Я понял, что нащупал нужную, хоть и очень болезненную струну в душе этой, безусловно, достойной женщины. И продолжил, пользуясь юридической безграмотностью гражданки Астафьевой, дальше вводить ее в заблуждение.

— Закон таков! — лицемерно состряпал я неодобрительно-постное выражение на лице, источая свое полнейшее несогласие с мнимым гуманизмом по отношению к советским алиментщикам. — Местная милиция нам его сбагрила и назад не принимает. И в гостиницу нас с ним не пустят, потому что у него паспорта нет. А больше ночевать нам негде, уважаемая Тамара Васильевна! Так что придется нам его отпустить, все равно завтра срок его ареста заканчивается, — вздохнул я с абсолютно натуральным и даже горестным сожалением, представив ночевку нашего табора где-нибудь на вокзале или в аэропорту.

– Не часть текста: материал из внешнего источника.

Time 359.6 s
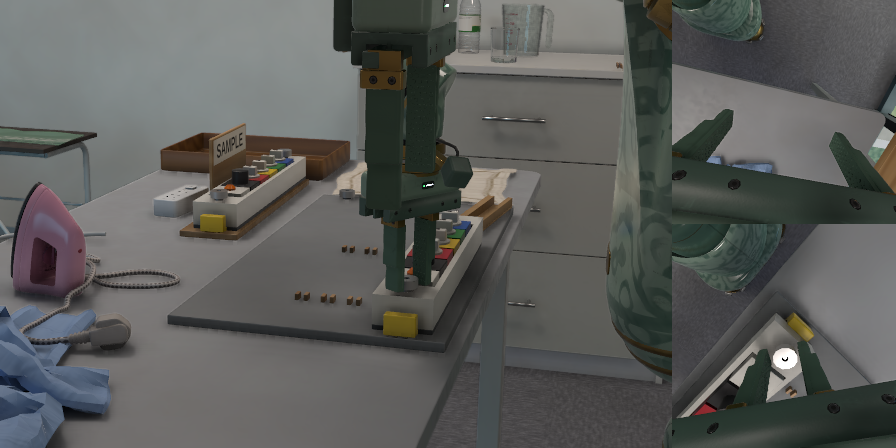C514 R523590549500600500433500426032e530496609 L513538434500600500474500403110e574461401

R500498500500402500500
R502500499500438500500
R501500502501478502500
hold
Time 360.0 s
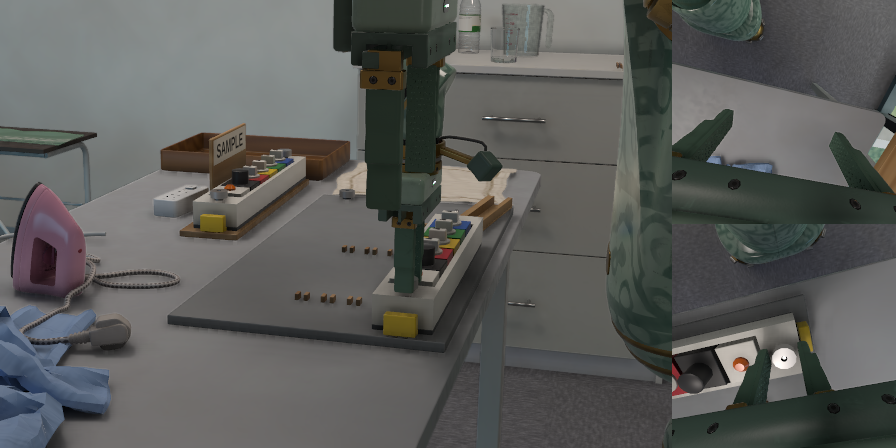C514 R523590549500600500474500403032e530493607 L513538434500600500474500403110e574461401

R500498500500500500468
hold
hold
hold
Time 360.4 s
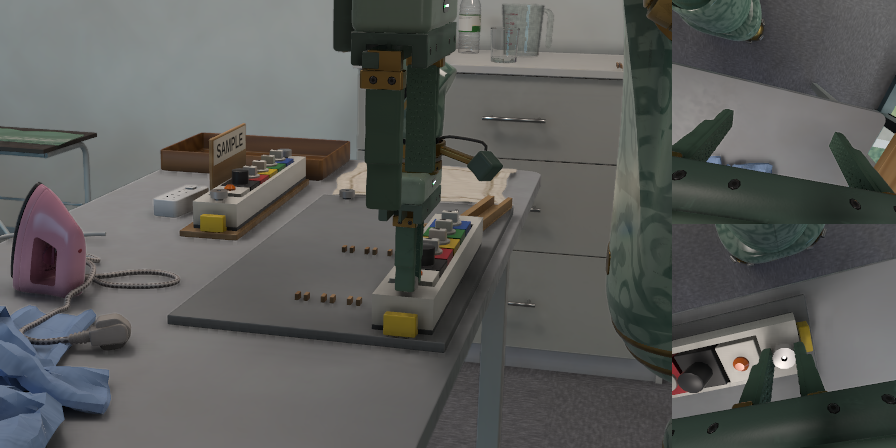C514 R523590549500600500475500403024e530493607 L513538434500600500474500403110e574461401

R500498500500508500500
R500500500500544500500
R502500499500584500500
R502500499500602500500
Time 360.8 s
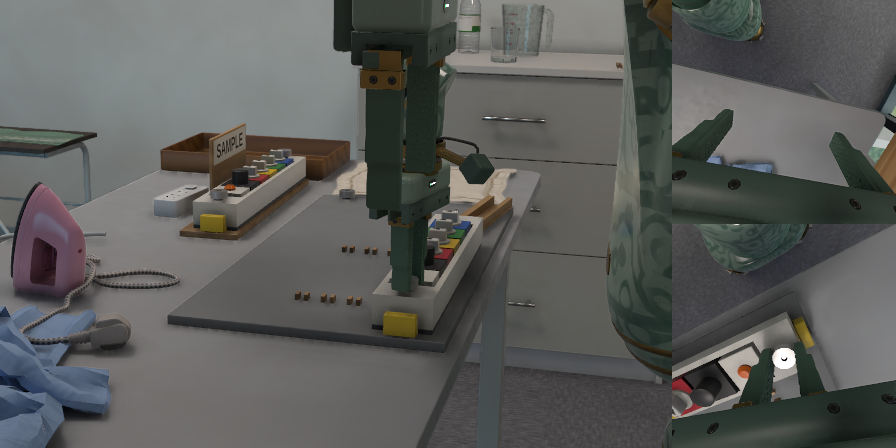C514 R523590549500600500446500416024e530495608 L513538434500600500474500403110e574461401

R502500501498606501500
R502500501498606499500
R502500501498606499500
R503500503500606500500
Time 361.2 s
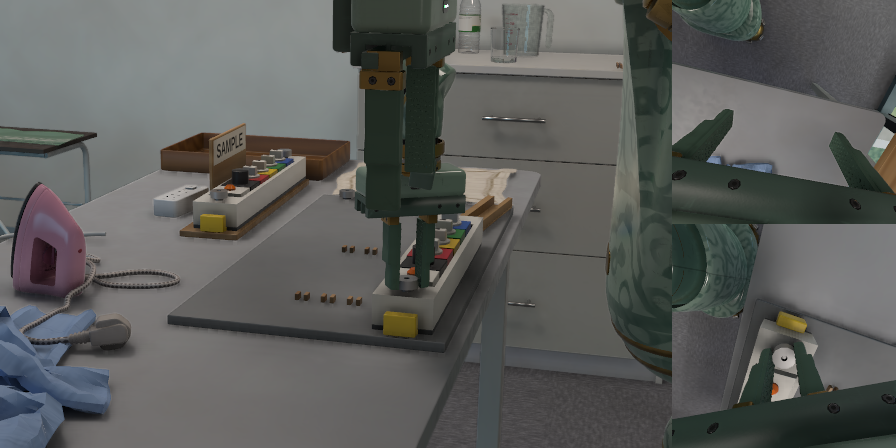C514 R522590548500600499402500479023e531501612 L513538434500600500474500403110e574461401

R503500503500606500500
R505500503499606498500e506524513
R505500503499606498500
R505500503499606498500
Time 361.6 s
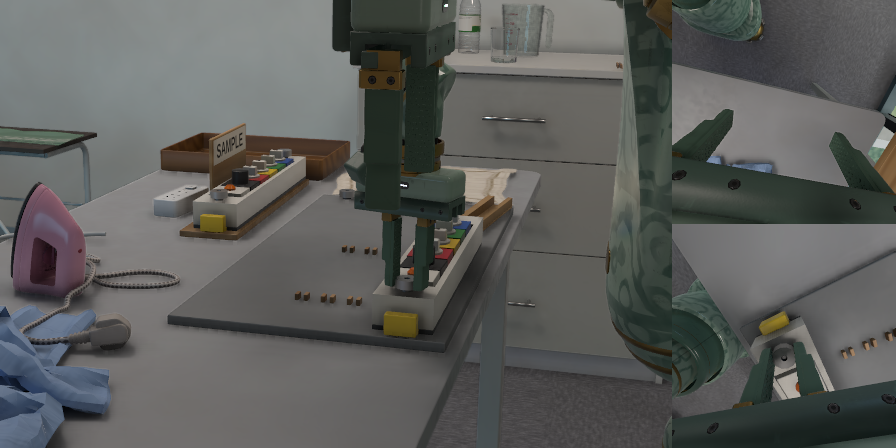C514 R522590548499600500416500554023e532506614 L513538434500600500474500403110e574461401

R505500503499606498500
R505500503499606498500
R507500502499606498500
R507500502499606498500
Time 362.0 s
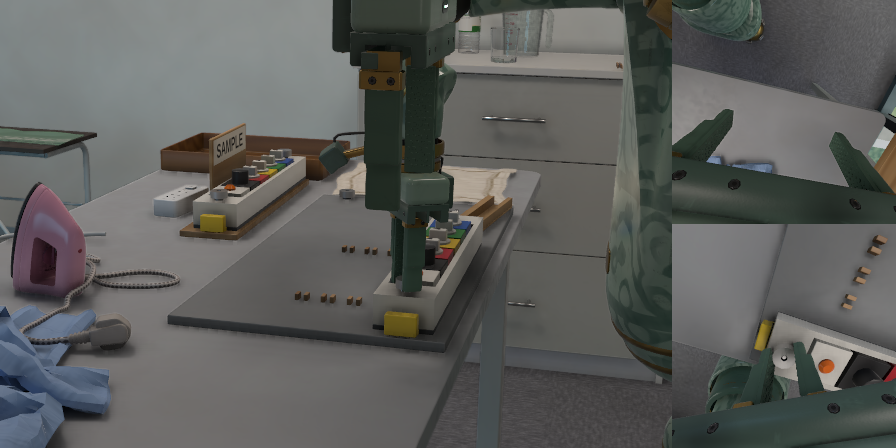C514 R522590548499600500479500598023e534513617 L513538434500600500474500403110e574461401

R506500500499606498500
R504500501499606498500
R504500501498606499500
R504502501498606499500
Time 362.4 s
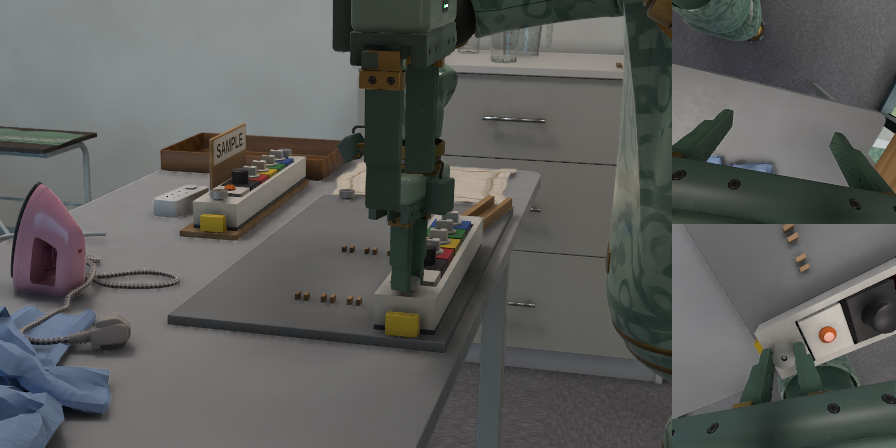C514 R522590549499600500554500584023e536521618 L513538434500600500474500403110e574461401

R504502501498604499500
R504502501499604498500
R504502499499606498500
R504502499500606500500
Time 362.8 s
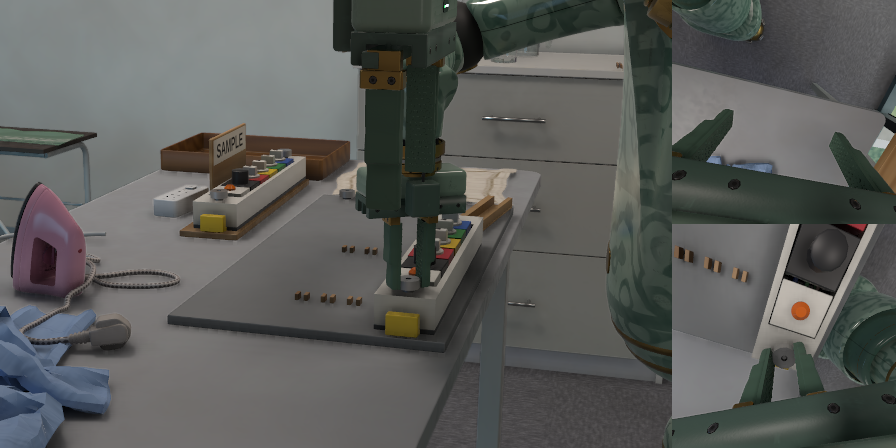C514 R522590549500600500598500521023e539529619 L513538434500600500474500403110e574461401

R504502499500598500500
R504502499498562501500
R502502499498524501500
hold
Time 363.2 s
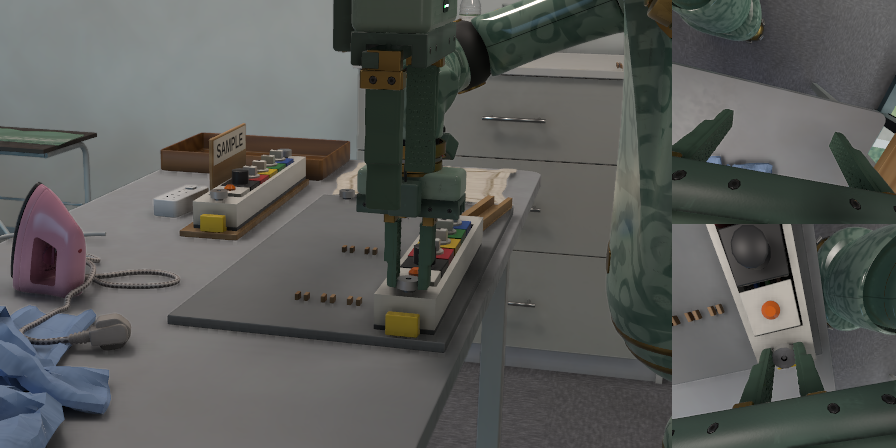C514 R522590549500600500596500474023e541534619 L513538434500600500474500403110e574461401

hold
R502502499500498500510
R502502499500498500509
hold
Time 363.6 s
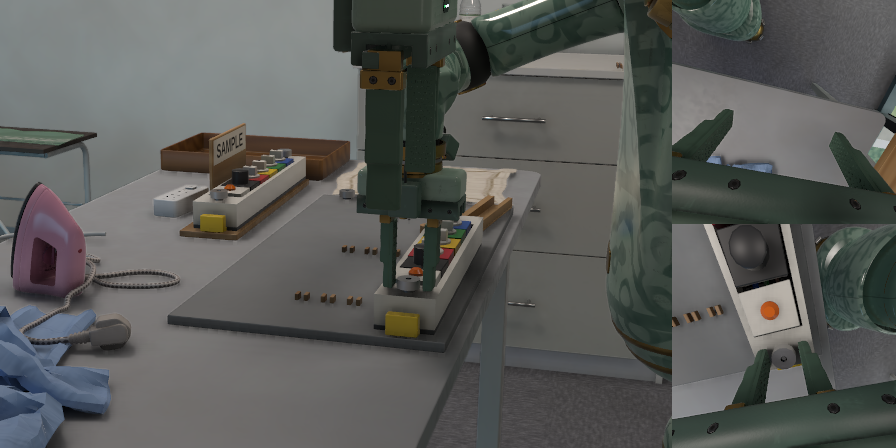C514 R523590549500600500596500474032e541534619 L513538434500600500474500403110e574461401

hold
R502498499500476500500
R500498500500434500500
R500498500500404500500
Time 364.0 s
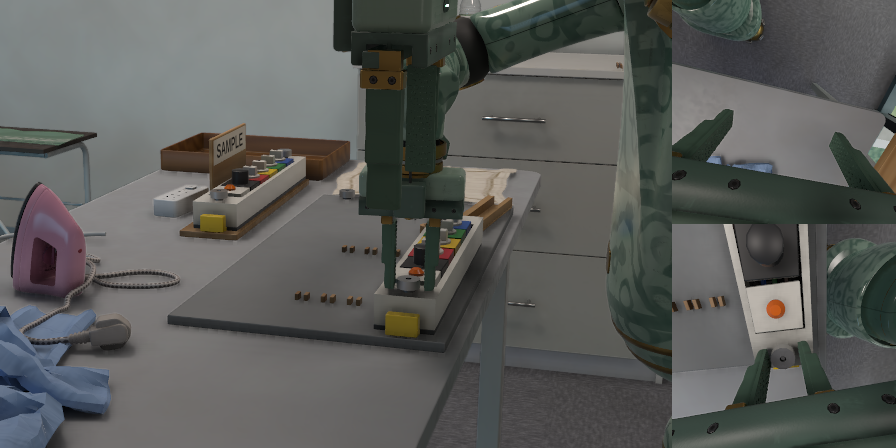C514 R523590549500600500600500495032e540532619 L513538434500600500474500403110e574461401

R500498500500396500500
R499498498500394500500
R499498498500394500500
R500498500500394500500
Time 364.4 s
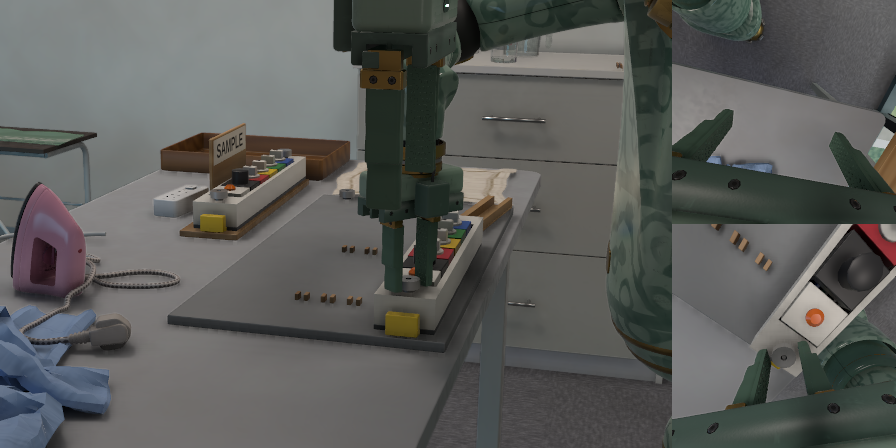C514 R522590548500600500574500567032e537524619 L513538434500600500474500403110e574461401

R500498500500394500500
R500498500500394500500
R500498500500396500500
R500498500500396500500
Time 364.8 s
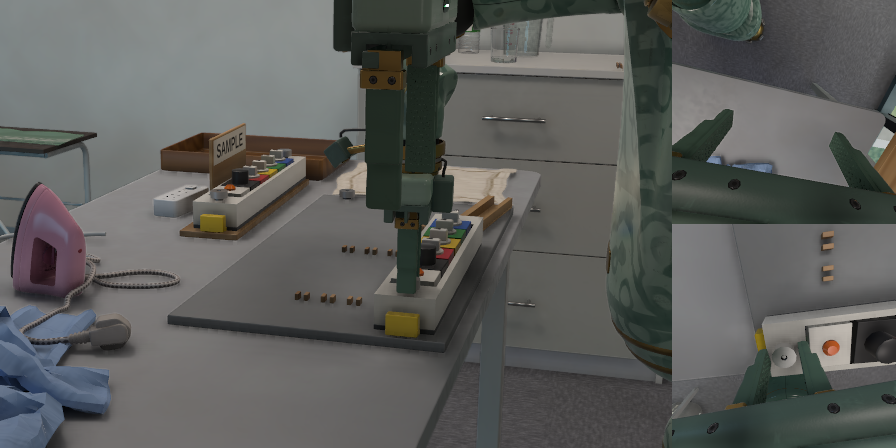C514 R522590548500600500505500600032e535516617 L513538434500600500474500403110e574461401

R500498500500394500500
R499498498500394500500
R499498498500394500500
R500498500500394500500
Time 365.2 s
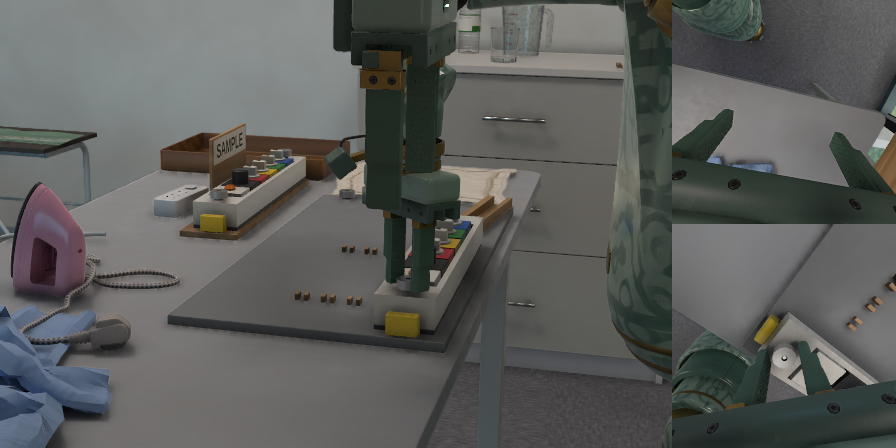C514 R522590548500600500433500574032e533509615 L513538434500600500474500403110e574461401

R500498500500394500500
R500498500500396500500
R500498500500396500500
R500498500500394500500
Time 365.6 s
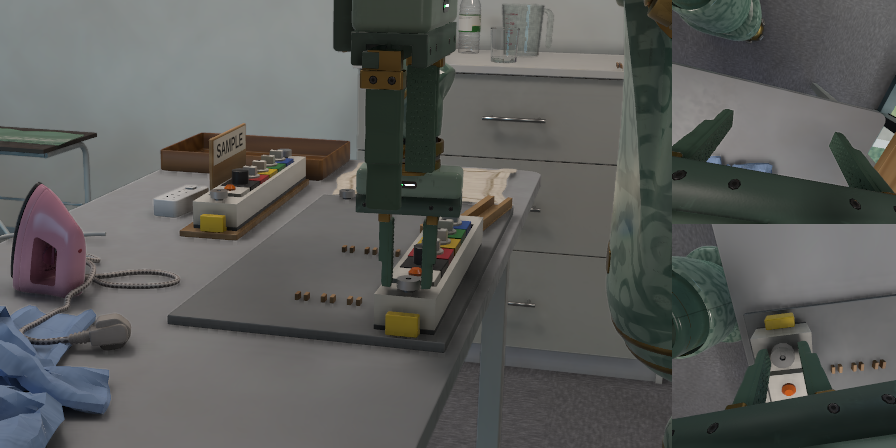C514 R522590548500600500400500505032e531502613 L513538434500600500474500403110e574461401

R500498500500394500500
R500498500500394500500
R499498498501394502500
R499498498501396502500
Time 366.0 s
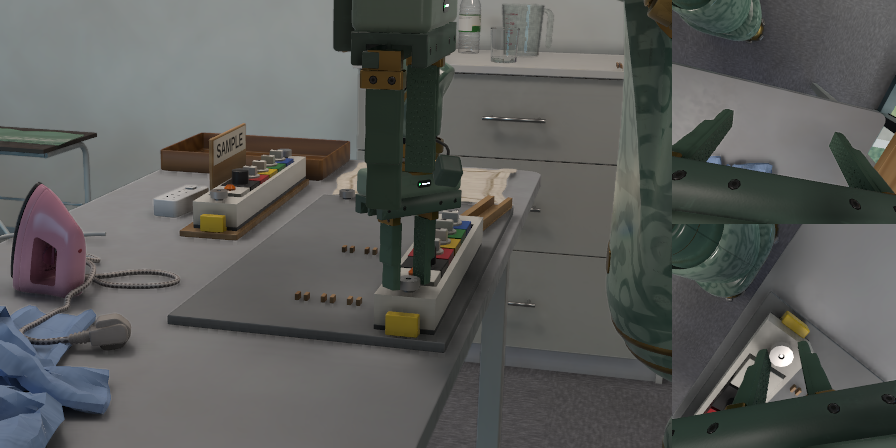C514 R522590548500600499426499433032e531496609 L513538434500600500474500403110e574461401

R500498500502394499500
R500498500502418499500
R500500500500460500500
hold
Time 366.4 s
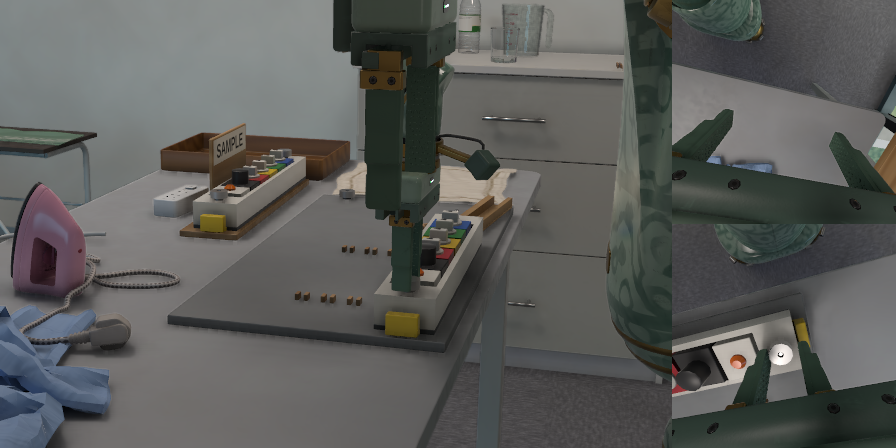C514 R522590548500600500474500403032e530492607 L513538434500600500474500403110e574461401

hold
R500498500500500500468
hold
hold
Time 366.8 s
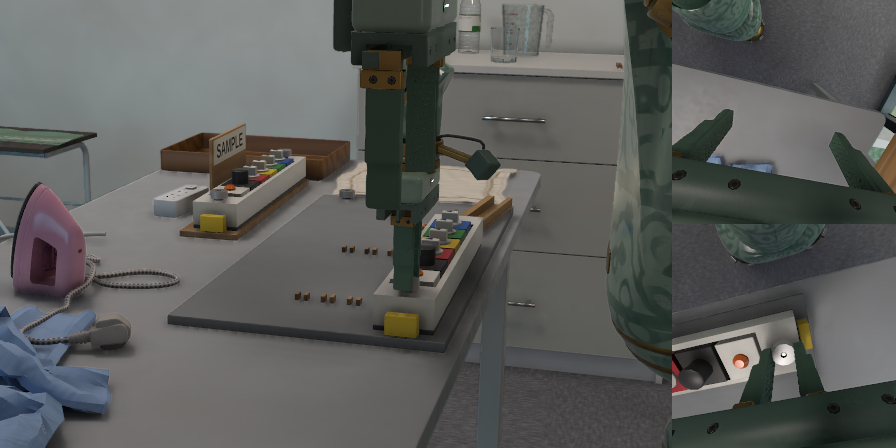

— Ну я даже не знаю… — по железобетонному монолиту несогласия комендантши прошла первая тонкая трещина, — Мне даже смотреть на него страшно, а свободные комнаты у меня только в женской половине! Ну как я вас с ним туда пущу?!! — едва не плакала Астафьева.

— Тамара Васильевна, дорогая, да вы не волнуйтесь! Он сейчас уже не опасен, мы ему яйца-то уже отбили! — не давая Астафьевой времени на то, чтобы поднять отпавшую нижнюю челюсть поближе к верхней, я, повернувшись к смирно стоявшему у стены Судаку и скомандовал.

— А ну, муфлон, иди сюда! Быстро!

Судак, после показательно-жесткого задержания, в одночасье превратился из беспредельного баклана в примерного подследственного. Было видно, как трудно ему передвигаться, но ослушаться он не посмел и широко раздвинутыми ногами, торопливо, насколько мог, начал маневрировать в нашу сторону. Его опухшая харя выражала крайнюю степень непереносимых физических страданий. Достоверно подтверждавшимися попискивающими стенаниями лишенца и крупными слезами, которые обильно катились по его щекам. Сюра в происходящее добавляли Гриненко с Пичкарёвым. Они стояли с бесстрастными, как у манекенщиц, от усталости и пережитого стресса лицами. Синхронно, как в русском народном танце, они двинулись вместе с Судаком. Наручники в глаза не бросались и потому все трое шли на нас, будто бы взявшись за руки, и бессистемно западая из стороны в сторону.